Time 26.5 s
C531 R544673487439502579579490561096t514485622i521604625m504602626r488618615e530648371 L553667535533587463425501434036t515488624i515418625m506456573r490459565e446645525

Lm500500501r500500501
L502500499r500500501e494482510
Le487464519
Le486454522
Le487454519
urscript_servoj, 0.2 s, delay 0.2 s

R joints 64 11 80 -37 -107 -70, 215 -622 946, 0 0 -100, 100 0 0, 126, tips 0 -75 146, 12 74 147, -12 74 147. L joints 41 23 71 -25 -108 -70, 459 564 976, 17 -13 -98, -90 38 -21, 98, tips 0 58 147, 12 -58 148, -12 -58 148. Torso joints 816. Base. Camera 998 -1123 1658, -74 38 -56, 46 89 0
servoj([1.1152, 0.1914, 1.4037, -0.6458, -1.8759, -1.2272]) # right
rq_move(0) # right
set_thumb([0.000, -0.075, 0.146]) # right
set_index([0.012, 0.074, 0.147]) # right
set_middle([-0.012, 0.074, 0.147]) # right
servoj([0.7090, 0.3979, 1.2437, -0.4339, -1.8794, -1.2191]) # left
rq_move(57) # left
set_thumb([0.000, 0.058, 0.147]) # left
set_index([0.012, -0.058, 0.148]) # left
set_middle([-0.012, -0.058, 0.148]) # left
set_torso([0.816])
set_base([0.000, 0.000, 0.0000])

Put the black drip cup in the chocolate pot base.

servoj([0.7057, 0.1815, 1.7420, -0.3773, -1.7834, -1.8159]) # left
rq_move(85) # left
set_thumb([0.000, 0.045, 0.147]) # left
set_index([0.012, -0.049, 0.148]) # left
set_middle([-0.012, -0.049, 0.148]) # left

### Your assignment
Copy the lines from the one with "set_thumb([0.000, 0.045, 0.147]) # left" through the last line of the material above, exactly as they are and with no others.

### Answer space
set_thumb([0.000, 0.045, 0.147]) # left
set_index([0.012, -0.049, 0.148]) # left
set_middle([-0.012, -0.049, 0.148]) # left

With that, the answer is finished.